It could be related to a greater genetic vulnerability to the damage, according to Dr. Haut. His group is planning to learn more about individual vulnerability to chemo brain by comparing positron emission tomography/computed tomography scans that all patients receive prior to chemotherapy with post-treatment scans and neuropsychological testing to see if they can predict who is most likely to develop impairment during treatment. “If you could predict it, perhaps you could intervene,” Dr. Haut says.
So if chemo brain is real, what does that mean for patients and physicians? For one, experts say, oncologists should include the potential for cognitive changes in their discussions with patients about the risks and benefits of systemic chemotherapy, particularly with older patients, for whom cognitive changes are particularly feared.
Patients at high risk of chemo brain might benefit from preventive approaches such as cognitive training—brain exercises that teach you how to remember lists of words, as well as reasoning training that helps you recognize number and word patterns. Studies find such approaches can help people without cancer maintain cognitive health, even up to 10 years after the program ends. Only a few studies have been done with cancer patients, however, with mixed results.
One advantage of cognitive training, however, is to help patients manage their expectations, said Jennifer Wiener, Ph.D., a postdoctoral resident in clinical neuropsychology at West Virginia University School of Medicine. That way they don't automatically assume they'll have deficits. Otherwise, she says, concern over developing the cognitive changes “can turn into a self-fulfilling prophecy,” just as patient expectations that they will be nauseous after chemotherapy are the best predictors of nausea.
Other preventive options include exercise, which has been shown to prevent chemo brain in mice and overall cognitive decline in healthy individuals; and diets high in antioxidants, like the Mediterranean diet, which is high in whole grains, fruits, vegetables, olive oil, and lean protein.Animal studies also find that fluoxetine (Prozac) can prevent deficits in older chemotherapy regiments such as 5-FU, but no human trials have been conducted.
“We're really in our infancy about how to help people,” says Dr. Taylor. Education and reassurance are among the most important approaches, she says. “One thing people can do is tell their neurologist which areas they're having trouble with. That way, we can suggest strategies, such as keeping notes on their smart phone.” In patients with visuospatial deficits, for instance, she recommends games in which they pick out words in a cube of letters. One advantage of this approach, she says, is the ability to track any progress.
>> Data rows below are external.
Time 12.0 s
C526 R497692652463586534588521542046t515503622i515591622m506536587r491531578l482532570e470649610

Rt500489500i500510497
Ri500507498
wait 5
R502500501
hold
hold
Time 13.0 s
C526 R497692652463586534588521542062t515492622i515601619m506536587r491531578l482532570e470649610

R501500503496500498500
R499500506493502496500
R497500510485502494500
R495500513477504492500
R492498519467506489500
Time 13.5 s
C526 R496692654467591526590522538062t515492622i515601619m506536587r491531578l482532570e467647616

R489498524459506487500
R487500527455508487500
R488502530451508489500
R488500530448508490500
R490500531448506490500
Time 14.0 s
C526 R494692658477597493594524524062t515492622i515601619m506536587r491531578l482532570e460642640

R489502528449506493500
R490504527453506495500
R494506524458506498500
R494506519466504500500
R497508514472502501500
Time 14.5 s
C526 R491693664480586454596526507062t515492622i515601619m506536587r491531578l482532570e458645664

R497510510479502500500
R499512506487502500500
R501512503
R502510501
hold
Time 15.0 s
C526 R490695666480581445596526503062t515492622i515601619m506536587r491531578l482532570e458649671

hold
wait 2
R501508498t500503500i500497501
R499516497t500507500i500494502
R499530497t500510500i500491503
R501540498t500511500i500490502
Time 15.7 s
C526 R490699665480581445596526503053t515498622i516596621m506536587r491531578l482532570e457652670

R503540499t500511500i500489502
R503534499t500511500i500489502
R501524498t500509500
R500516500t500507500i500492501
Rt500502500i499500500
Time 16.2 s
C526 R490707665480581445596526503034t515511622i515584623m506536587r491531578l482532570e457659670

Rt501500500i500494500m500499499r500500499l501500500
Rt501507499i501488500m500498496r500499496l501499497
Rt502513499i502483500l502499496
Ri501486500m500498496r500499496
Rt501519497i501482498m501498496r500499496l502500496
Certain medications may also help. Physicians may prescribe psychostimulants like methylphenidate (Ritalin), certain antidepressants, or modafinil (Provigil) or armodafinil (Nuvigil), which are approved for excessive daytime sleepiness.
Dr. Taylor urges patients to advocate for themselves. “If they find themselves being brushed off about the existence of chemo brain, then they should ask to see a neurologist or neuro-oncologist.”
Dr. Henson tells his patients to remain as engaged in daily life as they can. And despite the plethora of “brain games” available today, he says, “It's hard for me to imagine anything a whole lot better than a crossword puzzle.”
Linda James is a crossword fanatic, but she finds even that beloved pastime frustrating. “I have to wait a lot longer for my brain to remember what the word is,” she says. The good news is that she's seen some improvement since her last treatment in November 2013. “My doctor says it will take at least a year, but I'm only giving it until June. Then I want to be back to normal.”
Studies find that various realms of cognition are affected by chemo brain, including verbal learning, the ability to navigate within one's environment (visuospatial function), and the ability to recall things one sees visually (visual memory). But what does that look like in daily life?
According to Marc W. Haut, Ph.D., of West Virginia University School of Medicine, chemo brain can cause you to:
* Lose track of what you're saying in the middle of a conversation
* Go into another room and forget why you went there
* Get distracted in the middle of one chore or task so you never finish the original task
* Feel sluggish with your thinking, like your car's engine on a cold winter day
One clue that “fuzzy thinking” is related to cognitive deficits and not depression or anxiety, says neuro-oncologist Lynne P. Taylor, M.D., FAAN, is that with true memory impairment, “you put something into your memory and can demonstrate that it's there, but when you go to pull it out, it's gone. But in depression and anxiety, you can't demonstrate that it ever went into memory because your concentration is so poor and scattered.”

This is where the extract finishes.